5. Domain-Specific Reasoning Failures: Programming, Math, and Multilinguality
Reasoning failures in code execution simulation are rigorously annotated as follows:
| Category | Share (approx.) | Characteristic Failure |
|---|---|---|
| Computation Errors | 39–54% | Arithmetic/misc. miscalculation |
| Indexing Errors | 3–12% | Off-by-one/mis-slicing |
| Control Flow Errors | 2–9% | Loop/conditional predicate mistakes |
| Skipping Statements | 3–12% | Missing an update in loops/blocks |
| Misreporting Final Output | 4–13% | Correct reasoning but mis-prints final result |
| Input Misread | 5–8% | Incorrect parsing of input, ignoring constraints/types |
| Native API Misevaluation | <5% | Misuse or wrong assumption about a built-in function |
| Hallucination | ~3–4% | Fabricating values/behavior ungrounded in the code |
| Lack of Verification/Logic | ~5–10% | Skipped checks, unverified assumptions, or contradictory steps |
External tool support corrects almost 60% of computation errors, but integration and logic-following errors are more resistant to this remedy (Abdollahi et al., 28 Nov 2025).
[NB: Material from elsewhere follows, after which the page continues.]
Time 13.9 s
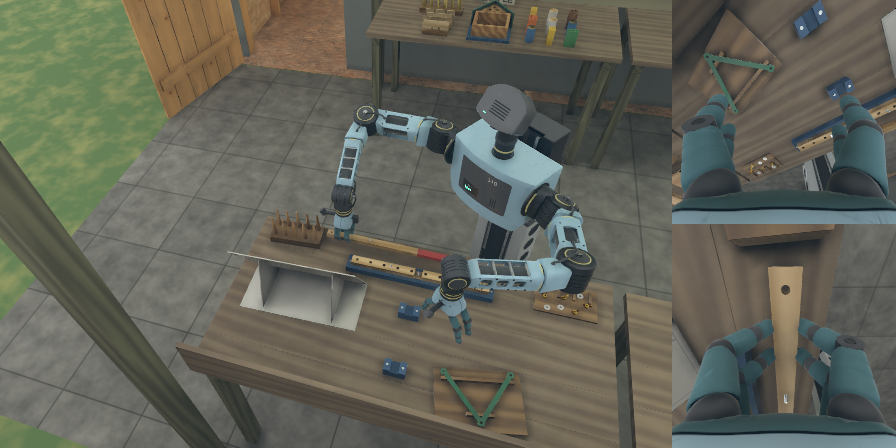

In mathematical reasoning across low-resource languages, error patterns diverge by problem type: basic arithmetic is robust, but unit-conversion, logical deduction, and optimization tasks degrade sharply in Sinhala/Tamil, revealing latent translation-dependence and corpus limitations (Kishanthan et al., 16 Feb 2026).
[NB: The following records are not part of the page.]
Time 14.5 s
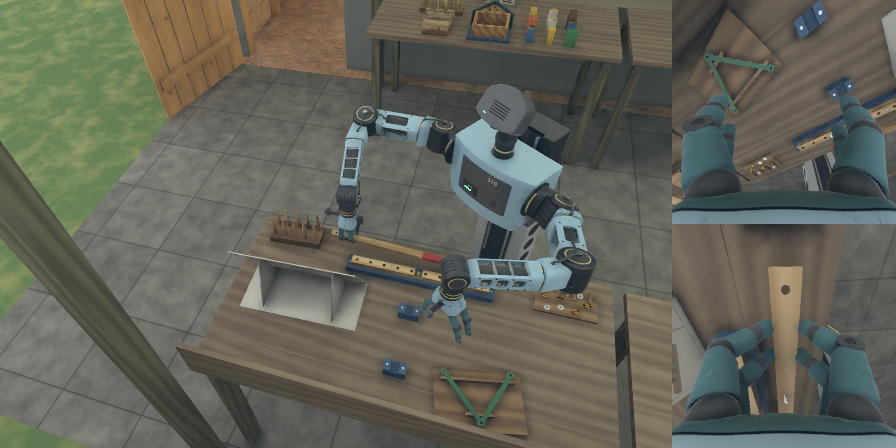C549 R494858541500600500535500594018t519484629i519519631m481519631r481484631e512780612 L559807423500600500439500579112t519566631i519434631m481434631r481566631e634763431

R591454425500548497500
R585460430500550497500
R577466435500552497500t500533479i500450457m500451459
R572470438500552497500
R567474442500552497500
6. Structural Taxonomy Synthesis and Mitigation Directions
Survey work synthesizes failure typologies along orthogonal axes of reasoning type (embodied, informal, formal) and error nature (fundamental, application-specific, robustness):
| Reasoning Type / Failure Mode | Fundamental Failures | Application-Specific Limitations | Robustness Issues |
|---|---|---|---|
| Informal (Intuitive) | Working memory collapse, cognitive bias | Theory-of-Mind, moral/norm instability | Order/framing effects, superficial pattern |
| Formal (Logical) | Reversal curse, compositional failure | Domain-specific logical/coding errors | MCQ order collapse, tokenization artifacts |
| Embodied | Commonsense grounding gaps | Spatial/affordance errors | Visual or code distractors, scene edits |
Recommended mitigations include architectural innovations (symbolic/neuro-symbolic modules, explicit rule/provenance tracing, paraconsistent logic), training on adversarial/counterfactual scenarios, tool-augmentation, and meta-cognitive reward shaping. Explicit scaffolding (prompted plans, agent-based feedback, or reflective checkpoints) and diverse representational curricula (graph/temporal/spatial reasoning tasks) are advocated to move LLMs beyond shallow pattern completion (Song et al., 5 Feb 2026, Kargupta et al., 20 Nov 2025).
7. Implications and Future Research
Research consistently identifies a sharp dichotomy: LLMs generalize smoothly across superficial semantic variants but remain brittle under logical, evidential, and representational perturbations that disrupt the information or reasoning structure. The deficiencies uncovered are not artifactually tied to particular architectures, data scales, or prompt templates but arise from fundamental constraints in the underlying learning and representation regimes. Taxonomies have matured toward actionable frameworks capable of supporting comparative evaluation, error-driven model refinement, and domain transfer.
Open directions include extending fine-grained diagnostic frameworks to nested quantification, probabilistic and modal logics, causal graph reasoning, and temporally grounded scenarios; integrating multi-agent or cross-modal scaffolding; and unifying multiple consistency constraints efficiently in efficient learning and inference schemas (Bao et al., 6 Dec 2025, Cheng et al., 21 Feb 2025, Song et al., 5 Feb 2026).
This comprehensive view bridges formal, procedural, representational, and cognitive perspectives, enabling the LLM community to design, evaluate, and repair reasoning—addressing both performance at scale and reliability under stress.